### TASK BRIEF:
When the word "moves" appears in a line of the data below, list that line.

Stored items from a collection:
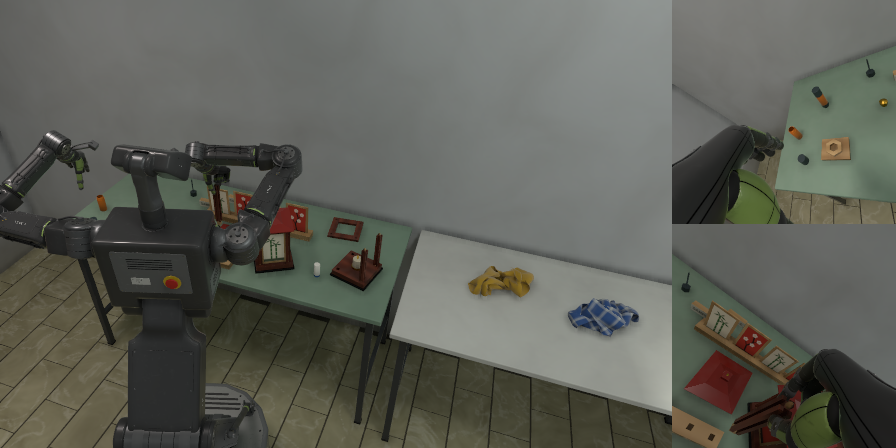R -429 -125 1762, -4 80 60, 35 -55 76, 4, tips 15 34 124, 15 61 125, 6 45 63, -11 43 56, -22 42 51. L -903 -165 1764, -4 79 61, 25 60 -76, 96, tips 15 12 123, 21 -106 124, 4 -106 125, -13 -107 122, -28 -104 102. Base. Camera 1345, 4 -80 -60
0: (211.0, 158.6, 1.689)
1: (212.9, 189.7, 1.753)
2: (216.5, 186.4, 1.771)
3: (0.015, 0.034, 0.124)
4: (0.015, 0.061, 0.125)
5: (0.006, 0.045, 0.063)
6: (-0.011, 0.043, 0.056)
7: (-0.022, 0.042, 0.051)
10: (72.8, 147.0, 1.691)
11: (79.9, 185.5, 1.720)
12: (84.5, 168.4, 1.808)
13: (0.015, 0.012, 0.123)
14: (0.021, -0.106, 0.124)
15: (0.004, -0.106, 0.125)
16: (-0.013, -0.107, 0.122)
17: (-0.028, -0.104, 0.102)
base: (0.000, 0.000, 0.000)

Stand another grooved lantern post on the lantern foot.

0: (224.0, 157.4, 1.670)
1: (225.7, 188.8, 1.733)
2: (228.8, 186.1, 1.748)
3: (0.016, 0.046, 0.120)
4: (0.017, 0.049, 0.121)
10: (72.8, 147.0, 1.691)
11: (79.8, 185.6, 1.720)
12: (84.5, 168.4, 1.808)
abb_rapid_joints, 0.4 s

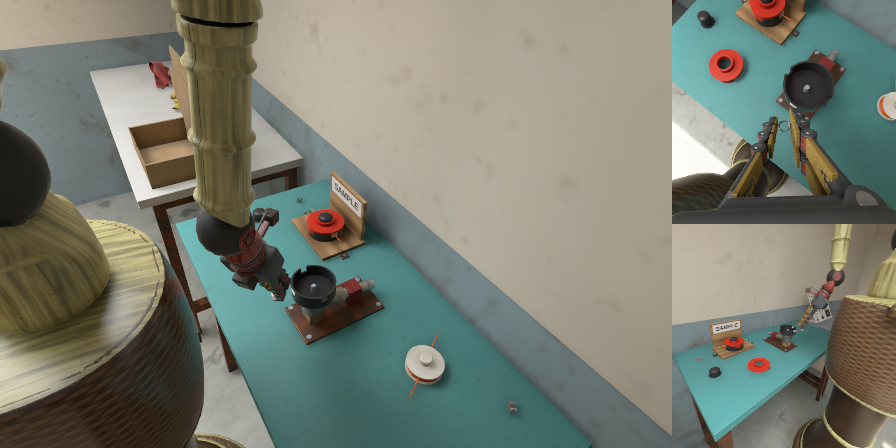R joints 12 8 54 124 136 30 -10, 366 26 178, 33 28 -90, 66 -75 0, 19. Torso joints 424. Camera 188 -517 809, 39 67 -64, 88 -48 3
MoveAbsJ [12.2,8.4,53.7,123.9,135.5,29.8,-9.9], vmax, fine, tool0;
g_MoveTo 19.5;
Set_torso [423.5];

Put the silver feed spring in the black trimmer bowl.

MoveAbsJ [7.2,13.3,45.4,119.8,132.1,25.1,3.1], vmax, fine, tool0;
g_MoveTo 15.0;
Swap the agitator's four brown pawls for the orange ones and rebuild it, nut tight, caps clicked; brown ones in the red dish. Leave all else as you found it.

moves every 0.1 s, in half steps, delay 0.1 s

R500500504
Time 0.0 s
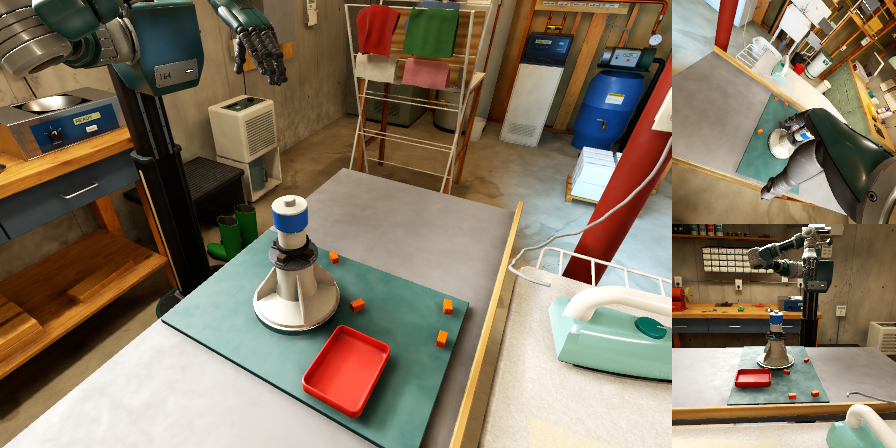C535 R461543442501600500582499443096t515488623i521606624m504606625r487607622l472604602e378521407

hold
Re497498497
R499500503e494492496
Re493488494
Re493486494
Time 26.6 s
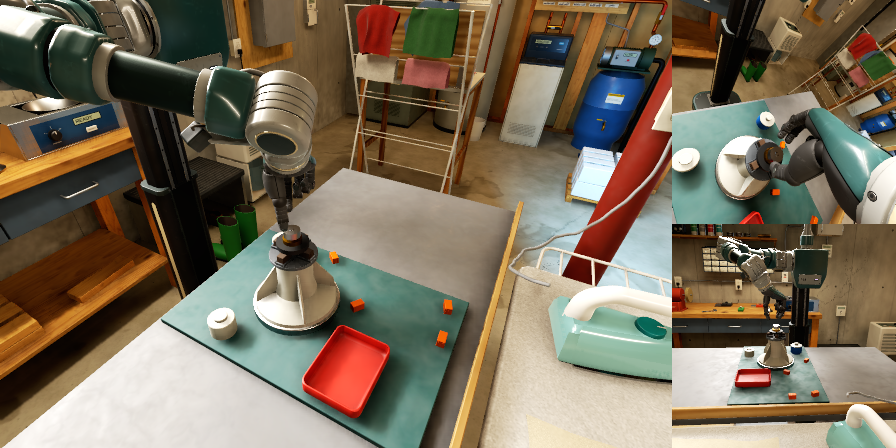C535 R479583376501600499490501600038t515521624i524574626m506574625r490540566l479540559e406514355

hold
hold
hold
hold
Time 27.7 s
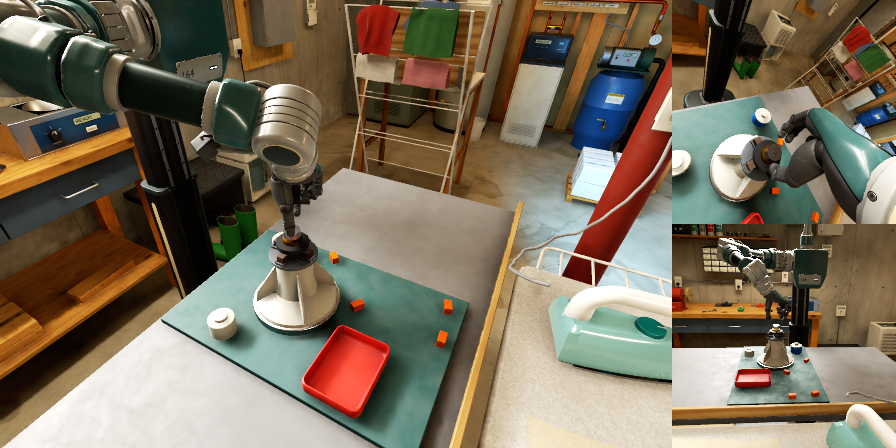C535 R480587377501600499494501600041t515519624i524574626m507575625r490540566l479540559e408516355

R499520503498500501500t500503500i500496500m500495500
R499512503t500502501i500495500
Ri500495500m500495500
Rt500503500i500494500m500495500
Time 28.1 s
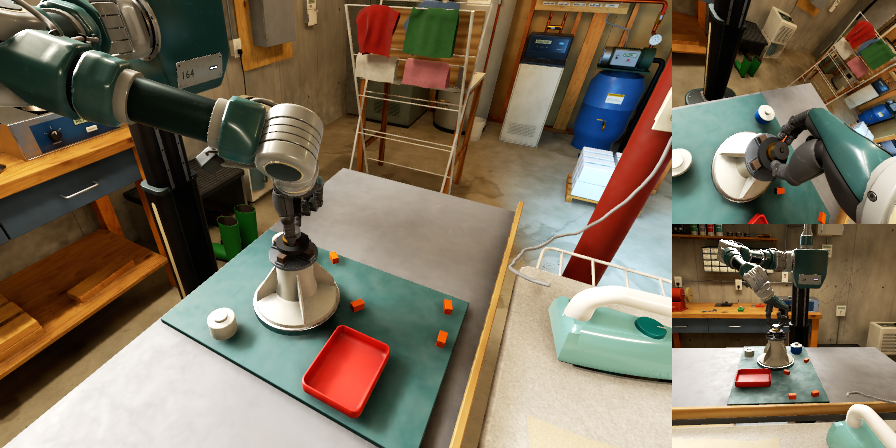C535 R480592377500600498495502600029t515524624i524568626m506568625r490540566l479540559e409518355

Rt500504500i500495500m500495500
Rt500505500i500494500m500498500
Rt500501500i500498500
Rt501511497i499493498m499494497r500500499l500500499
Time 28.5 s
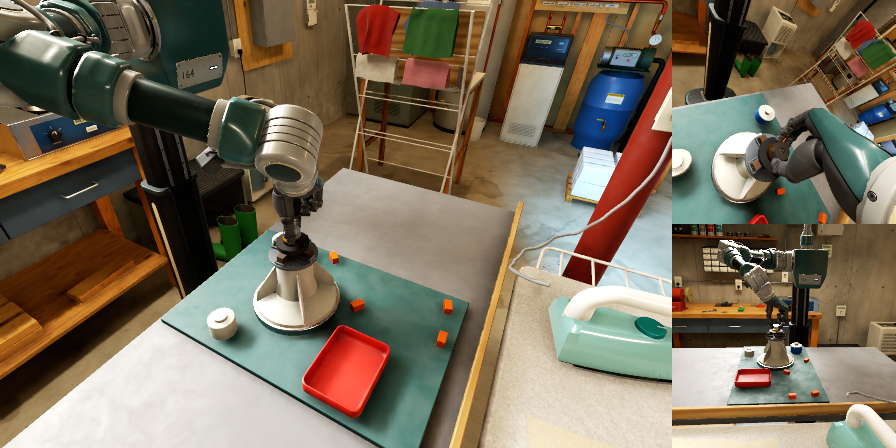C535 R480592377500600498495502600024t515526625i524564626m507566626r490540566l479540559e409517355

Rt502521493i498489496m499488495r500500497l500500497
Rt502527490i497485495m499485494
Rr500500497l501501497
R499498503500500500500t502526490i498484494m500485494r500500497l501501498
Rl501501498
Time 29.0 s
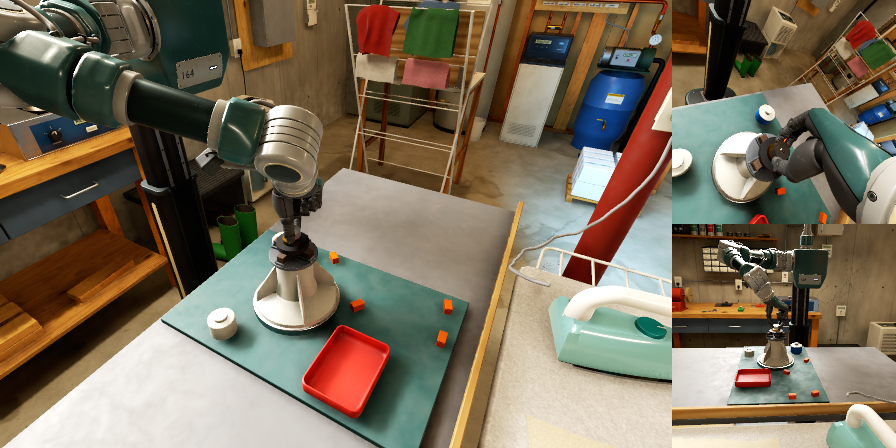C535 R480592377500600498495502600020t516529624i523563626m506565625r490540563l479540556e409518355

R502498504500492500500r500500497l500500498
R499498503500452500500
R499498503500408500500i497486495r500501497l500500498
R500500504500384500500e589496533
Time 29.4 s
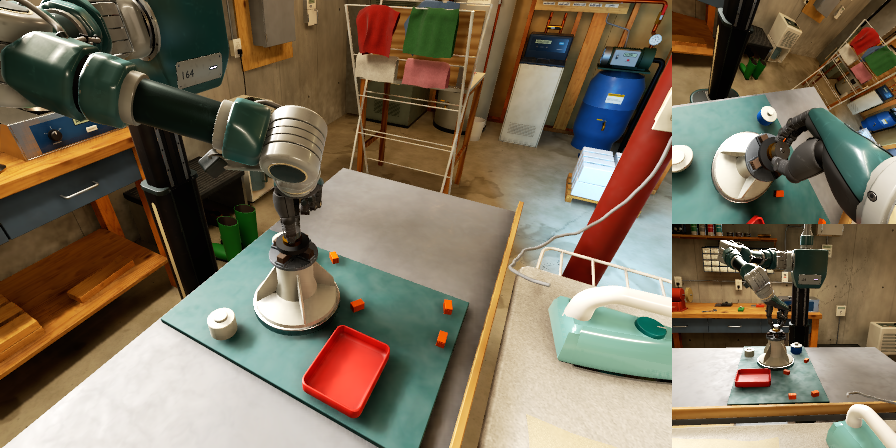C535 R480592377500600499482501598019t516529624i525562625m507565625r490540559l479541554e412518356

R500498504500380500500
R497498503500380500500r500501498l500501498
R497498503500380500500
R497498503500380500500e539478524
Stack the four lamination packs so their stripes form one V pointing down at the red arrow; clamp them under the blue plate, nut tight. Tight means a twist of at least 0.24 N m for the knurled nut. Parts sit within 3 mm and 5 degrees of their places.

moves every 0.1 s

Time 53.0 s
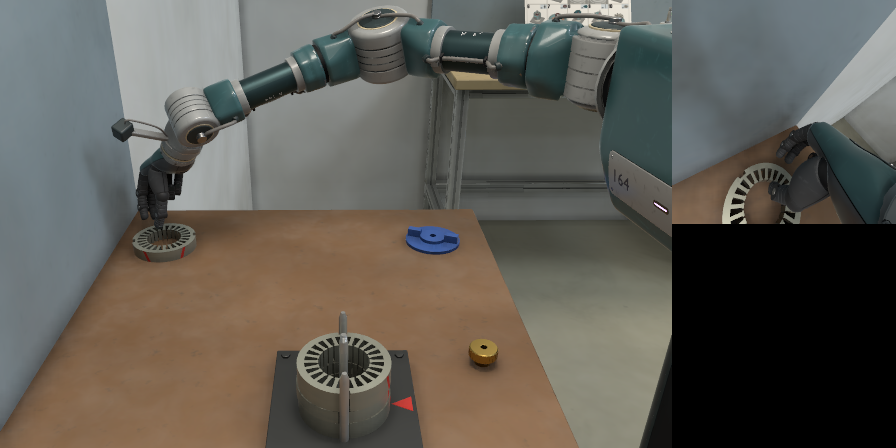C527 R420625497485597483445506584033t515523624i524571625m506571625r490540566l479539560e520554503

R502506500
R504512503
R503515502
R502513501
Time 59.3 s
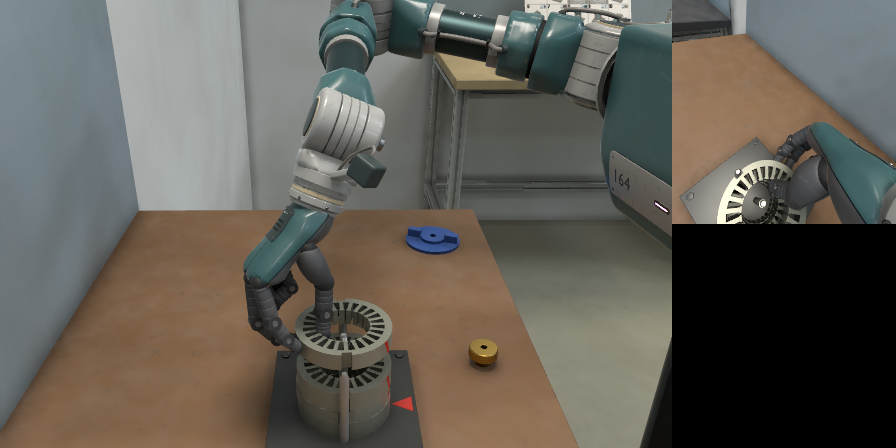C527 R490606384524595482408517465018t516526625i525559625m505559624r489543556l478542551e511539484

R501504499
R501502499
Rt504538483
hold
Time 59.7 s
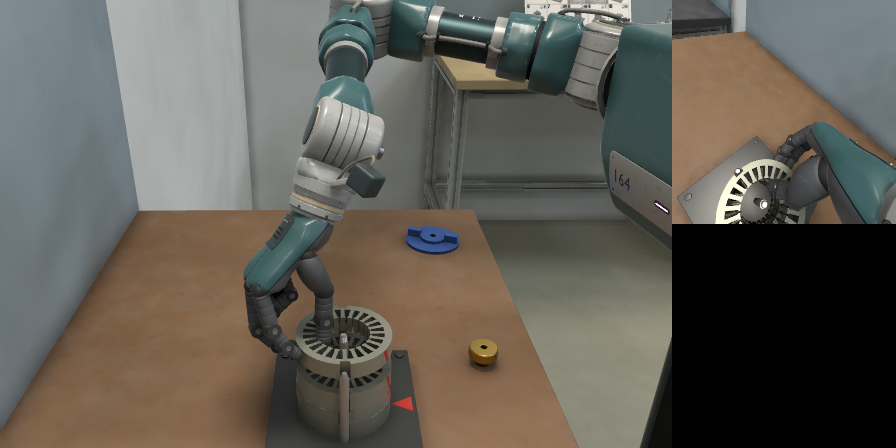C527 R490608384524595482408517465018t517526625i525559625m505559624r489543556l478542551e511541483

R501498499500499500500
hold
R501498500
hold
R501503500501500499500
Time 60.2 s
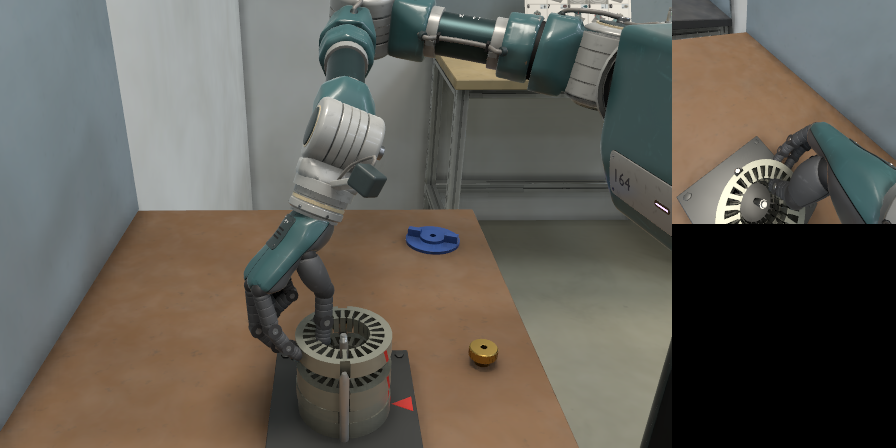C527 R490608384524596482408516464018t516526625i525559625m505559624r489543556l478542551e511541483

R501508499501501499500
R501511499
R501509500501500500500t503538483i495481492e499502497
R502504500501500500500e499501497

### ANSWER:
moves every 0.1 s, in half steps, delay 0.1 s
moves every 0.1 s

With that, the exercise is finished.